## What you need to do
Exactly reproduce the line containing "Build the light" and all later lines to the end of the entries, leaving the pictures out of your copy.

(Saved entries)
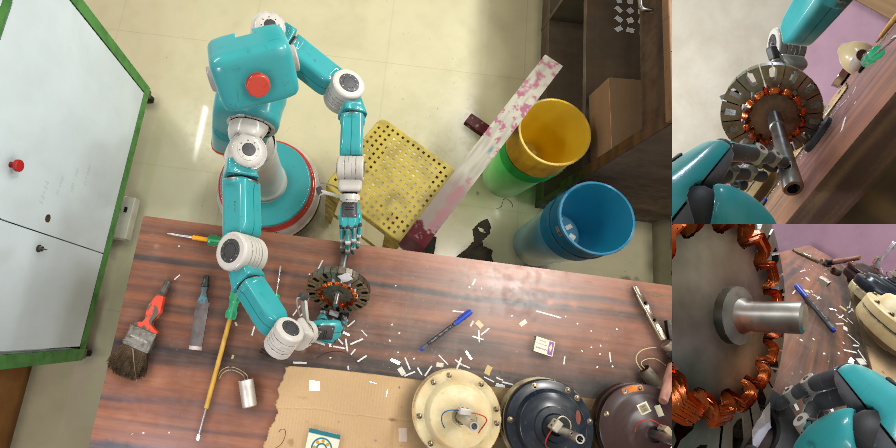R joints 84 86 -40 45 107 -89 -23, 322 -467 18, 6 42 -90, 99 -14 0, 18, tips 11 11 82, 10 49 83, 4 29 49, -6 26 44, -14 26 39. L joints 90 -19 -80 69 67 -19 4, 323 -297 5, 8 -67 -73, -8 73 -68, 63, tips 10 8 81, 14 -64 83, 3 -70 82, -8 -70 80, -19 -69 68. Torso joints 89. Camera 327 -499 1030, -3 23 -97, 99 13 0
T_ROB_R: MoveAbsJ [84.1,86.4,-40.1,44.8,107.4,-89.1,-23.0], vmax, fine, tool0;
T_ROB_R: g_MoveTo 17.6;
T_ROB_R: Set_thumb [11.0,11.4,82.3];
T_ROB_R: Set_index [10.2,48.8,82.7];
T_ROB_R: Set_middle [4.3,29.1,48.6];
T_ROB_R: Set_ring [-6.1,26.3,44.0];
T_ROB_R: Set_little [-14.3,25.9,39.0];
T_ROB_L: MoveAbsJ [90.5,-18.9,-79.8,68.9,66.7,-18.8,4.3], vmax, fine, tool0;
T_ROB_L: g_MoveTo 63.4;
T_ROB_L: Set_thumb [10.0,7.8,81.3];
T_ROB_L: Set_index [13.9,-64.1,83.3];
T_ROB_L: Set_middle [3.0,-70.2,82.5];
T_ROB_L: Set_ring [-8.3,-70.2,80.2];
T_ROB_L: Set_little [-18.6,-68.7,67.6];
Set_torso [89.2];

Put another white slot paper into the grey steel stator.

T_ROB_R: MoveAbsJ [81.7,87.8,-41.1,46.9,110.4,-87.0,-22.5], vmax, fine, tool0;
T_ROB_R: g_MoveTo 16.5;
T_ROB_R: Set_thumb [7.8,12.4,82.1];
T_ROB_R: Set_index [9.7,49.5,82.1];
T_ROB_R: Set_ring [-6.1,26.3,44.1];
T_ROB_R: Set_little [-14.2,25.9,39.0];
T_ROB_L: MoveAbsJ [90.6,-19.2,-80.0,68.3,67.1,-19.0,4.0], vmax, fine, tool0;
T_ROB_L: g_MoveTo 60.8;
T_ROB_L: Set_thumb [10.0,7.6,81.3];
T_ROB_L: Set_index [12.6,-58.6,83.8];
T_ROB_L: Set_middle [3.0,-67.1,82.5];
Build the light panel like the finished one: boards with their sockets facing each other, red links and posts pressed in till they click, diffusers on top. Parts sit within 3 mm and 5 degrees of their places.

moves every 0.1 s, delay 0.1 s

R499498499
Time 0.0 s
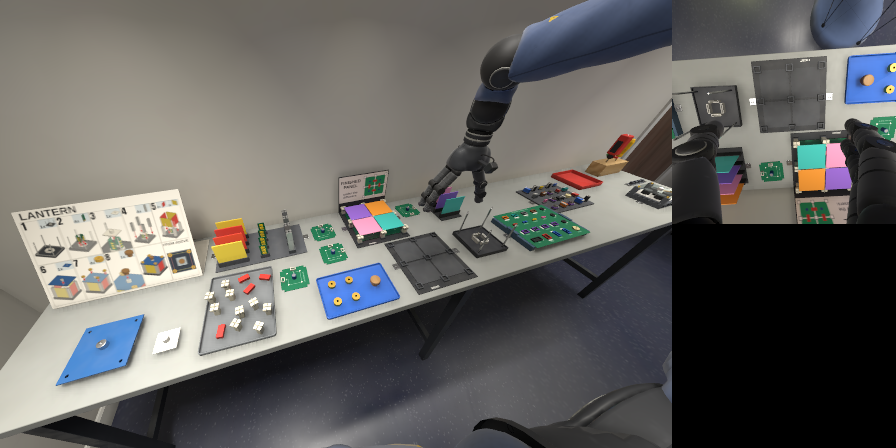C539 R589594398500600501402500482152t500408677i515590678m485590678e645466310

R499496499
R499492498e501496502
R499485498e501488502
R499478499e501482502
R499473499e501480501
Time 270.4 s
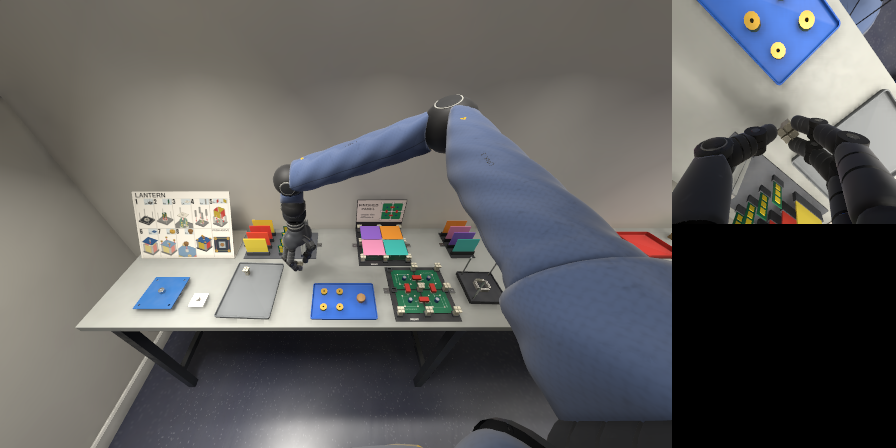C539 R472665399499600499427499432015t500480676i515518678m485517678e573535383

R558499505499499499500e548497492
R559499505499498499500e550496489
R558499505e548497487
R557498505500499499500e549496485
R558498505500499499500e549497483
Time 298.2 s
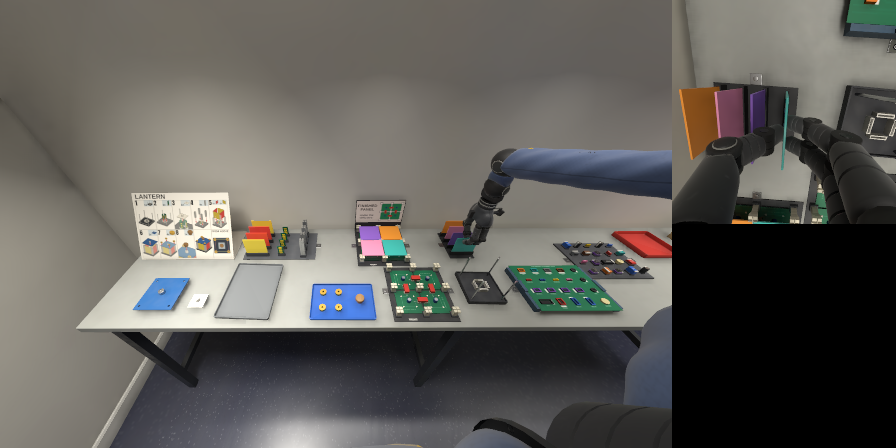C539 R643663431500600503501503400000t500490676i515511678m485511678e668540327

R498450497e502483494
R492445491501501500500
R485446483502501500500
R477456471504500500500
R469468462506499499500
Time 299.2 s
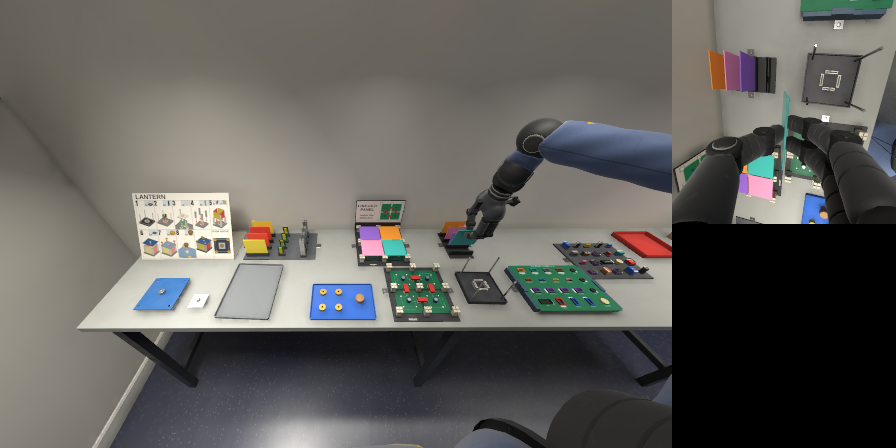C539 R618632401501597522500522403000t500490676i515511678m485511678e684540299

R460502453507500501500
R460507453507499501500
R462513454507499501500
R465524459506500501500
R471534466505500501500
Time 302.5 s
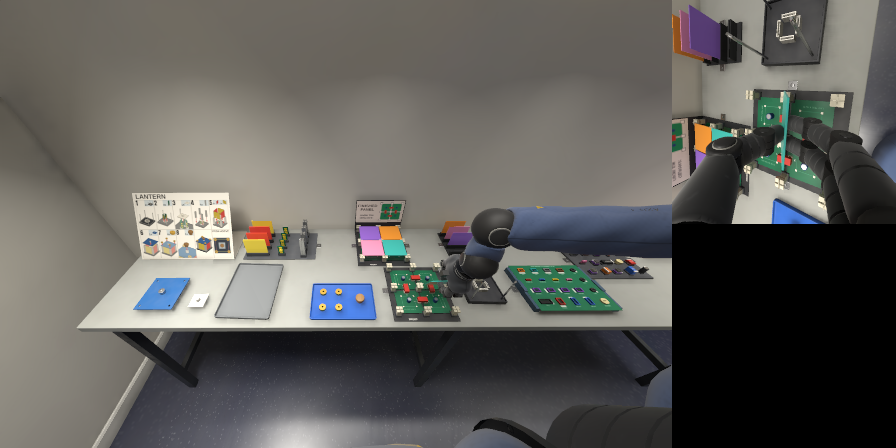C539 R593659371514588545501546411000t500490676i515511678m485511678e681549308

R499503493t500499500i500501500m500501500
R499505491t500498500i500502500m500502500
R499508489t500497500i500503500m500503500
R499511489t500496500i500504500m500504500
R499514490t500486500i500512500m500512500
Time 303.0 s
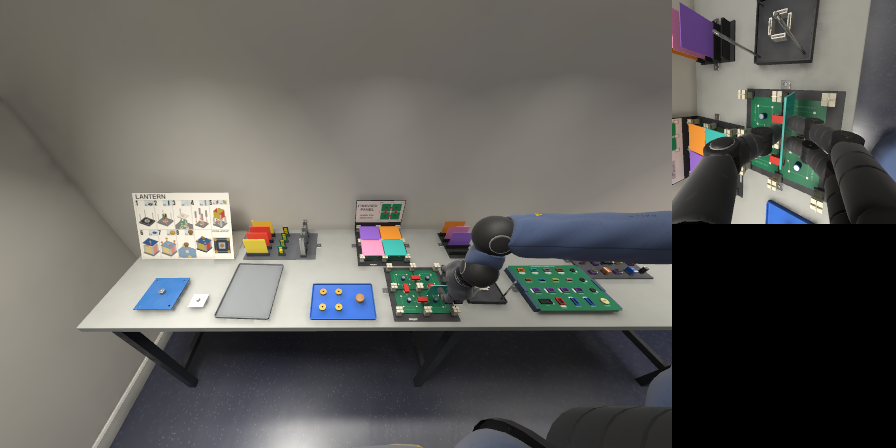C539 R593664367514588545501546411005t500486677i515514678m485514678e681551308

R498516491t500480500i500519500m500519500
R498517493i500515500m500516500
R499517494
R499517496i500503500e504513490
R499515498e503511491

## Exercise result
Build the light panel like the finished one: boards with their sockets facing each other, red links and posts pressed in till they click, diffusers on top. Parts sit within 3 mm and 5 degrees of their places.

moves every 0.1 s, delay 0.1 s

R499498499
Time 0.0 s
C539 R589594398500600501402500482152t500408677i515590678m485590678e645466310

R499496499
R499492498e501496502
R499485498e501488502
R499478499e501482502
R499473499e501480501
Time 270.4 s
C539 R472665399499600499427499432015t500480676i515518678m485517678e573535383

R558499505499499499500e548497492
R559499505499498499500e550496489
R558499505e548497487
R557498505500499499500e549496485
R558498505500499499500e549497483
Time 298.2 s
C539 R643663431500600503501503400000t500490676i515511678m485511678e668540327

R498450497e502483494
R492445491501501500500
R485446483502501500500
R477456471504500500500
R469468462506499499500
Time 299.2 s
C539 R618632401501597522500522403000t500490676i515511678m485511678e684540299

R460502453507500501500
R460507453507499501500
R462513454507499501500
R465524459506500501500
R471534466505500501500
Time 302.5 s
C539 R593659371514588545501546411000t500490676i515511678m485511678e681549308

R499503493t500499500i500501500m500501500
R499505491t500498500i500502500m500502500
R499508489t500497500i500503500m500503500
R499511489t500496500i500504500m500504500
R499514490t500486500i500512500m500512500
Time 303.0 s
C539 R593664367514588545501546411005t500486677i515514678m485514678e681551308

R498516491t500480500i500519500m500519500
R498517493i500515500m500516500
R499517494
R499517496i500503500e504513490
R499515498e503511491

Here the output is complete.